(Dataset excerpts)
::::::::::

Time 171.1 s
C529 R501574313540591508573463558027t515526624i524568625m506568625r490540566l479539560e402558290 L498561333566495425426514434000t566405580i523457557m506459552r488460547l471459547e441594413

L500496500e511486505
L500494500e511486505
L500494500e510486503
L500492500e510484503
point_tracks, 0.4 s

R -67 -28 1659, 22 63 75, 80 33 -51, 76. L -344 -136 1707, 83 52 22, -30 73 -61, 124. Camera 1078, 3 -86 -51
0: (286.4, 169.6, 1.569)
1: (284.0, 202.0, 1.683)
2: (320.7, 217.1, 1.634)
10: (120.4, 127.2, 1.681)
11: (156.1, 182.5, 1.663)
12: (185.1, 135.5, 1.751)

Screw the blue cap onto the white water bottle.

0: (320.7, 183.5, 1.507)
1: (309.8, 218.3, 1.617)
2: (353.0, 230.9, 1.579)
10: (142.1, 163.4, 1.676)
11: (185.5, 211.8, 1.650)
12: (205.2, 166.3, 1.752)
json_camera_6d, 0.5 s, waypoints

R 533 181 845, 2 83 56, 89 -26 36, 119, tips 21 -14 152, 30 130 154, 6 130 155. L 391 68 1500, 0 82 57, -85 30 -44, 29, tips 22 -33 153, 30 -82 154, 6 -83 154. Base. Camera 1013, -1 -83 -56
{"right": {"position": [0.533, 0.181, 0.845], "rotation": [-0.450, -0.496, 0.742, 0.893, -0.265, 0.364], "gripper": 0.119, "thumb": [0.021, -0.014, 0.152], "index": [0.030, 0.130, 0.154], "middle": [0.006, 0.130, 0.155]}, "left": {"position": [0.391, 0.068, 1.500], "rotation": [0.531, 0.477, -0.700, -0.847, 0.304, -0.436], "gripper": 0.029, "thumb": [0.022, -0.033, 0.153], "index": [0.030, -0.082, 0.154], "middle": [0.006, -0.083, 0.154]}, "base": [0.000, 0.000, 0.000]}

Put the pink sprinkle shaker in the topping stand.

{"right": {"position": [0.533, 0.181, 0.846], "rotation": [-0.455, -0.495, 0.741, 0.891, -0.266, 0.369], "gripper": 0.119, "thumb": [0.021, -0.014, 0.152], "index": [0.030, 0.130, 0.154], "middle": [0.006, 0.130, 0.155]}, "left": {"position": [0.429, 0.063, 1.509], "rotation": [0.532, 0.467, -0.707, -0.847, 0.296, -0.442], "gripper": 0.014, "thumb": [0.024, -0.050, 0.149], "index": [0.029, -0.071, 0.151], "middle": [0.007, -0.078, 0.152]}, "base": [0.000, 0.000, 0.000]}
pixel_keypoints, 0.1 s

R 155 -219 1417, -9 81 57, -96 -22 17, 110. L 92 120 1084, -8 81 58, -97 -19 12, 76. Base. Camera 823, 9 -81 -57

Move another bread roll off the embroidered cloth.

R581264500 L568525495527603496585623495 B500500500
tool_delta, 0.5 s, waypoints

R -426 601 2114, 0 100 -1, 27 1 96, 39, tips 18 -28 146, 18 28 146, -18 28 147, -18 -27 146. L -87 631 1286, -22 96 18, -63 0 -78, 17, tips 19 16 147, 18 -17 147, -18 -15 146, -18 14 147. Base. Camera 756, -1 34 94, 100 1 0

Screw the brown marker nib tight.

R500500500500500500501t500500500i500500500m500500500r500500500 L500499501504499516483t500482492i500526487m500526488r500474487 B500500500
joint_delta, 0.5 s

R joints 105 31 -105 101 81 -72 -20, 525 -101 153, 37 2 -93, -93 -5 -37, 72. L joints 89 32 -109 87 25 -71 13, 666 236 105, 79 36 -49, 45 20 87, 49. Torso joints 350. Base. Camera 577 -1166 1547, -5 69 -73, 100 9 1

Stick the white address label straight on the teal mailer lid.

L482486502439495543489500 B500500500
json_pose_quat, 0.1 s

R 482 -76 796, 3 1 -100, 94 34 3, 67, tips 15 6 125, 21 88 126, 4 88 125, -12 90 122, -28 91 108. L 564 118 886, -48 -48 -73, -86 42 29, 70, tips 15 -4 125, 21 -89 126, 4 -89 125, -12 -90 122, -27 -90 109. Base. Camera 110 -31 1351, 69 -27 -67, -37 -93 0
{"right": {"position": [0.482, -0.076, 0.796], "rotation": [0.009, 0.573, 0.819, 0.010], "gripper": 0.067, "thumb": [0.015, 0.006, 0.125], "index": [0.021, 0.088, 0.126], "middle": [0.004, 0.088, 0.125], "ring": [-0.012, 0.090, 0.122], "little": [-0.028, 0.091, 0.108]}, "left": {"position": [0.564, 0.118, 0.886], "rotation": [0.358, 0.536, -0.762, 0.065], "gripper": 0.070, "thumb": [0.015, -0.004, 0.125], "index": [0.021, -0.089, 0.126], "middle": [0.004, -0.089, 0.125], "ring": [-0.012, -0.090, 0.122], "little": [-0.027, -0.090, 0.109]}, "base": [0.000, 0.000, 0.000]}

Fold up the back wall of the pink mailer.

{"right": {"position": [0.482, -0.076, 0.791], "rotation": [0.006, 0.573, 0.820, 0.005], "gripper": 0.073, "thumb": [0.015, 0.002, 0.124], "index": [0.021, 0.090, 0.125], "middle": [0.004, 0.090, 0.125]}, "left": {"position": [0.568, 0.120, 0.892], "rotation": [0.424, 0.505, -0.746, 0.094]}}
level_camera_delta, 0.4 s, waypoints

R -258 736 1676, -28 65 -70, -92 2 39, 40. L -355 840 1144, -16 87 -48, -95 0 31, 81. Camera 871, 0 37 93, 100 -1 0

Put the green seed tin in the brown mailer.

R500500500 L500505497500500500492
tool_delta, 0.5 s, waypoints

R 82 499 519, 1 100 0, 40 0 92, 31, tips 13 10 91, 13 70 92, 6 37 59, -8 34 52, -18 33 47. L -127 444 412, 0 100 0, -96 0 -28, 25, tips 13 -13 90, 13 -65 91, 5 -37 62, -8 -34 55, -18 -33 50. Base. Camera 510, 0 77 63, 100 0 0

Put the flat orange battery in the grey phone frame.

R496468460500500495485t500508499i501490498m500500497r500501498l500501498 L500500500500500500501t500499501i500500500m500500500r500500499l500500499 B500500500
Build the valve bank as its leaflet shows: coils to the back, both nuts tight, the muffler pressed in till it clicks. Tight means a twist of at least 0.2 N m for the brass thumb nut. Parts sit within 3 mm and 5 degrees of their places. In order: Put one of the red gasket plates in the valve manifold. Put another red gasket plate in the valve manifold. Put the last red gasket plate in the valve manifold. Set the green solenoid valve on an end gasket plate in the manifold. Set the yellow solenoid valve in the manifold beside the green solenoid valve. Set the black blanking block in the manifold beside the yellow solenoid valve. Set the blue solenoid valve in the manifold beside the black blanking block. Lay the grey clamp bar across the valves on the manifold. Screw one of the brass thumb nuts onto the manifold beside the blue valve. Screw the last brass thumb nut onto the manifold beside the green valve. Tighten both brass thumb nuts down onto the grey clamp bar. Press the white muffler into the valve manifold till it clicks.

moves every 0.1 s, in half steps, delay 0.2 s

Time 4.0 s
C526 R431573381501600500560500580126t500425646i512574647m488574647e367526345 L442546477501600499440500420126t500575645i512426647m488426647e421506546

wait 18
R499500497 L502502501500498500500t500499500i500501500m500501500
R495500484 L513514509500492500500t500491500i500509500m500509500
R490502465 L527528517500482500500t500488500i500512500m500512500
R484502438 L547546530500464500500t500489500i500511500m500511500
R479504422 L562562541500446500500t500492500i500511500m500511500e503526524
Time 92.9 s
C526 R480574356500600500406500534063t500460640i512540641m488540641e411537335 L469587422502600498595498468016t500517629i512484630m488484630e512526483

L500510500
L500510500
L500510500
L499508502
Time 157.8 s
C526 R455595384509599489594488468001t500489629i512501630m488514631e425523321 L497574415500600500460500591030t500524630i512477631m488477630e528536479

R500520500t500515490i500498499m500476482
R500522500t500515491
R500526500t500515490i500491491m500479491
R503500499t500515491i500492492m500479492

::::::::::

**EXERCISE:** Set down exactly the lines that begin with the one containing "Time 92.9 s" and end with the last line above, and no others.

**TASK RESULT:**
Time 92.9 s
C526 R480574356500600500406500534063t500460640i512540641m488540641e411537335 L469587422502600498595498468016t500517629i512484630m488484630e512526483

L500510500
L500510500
L500510500
L499508502
Time 157.8 s
C526 R455595384509599489594488468001t500489629i512501630m488514631e425523321 L497574415500600500460500591030t500524630i512477631m488477630e528536479

R500520500t500515490i500498499m500476482
R500522500t500515491
R500526500t500515490i500491491m500479491
R503500499t500515491i500492492m500479492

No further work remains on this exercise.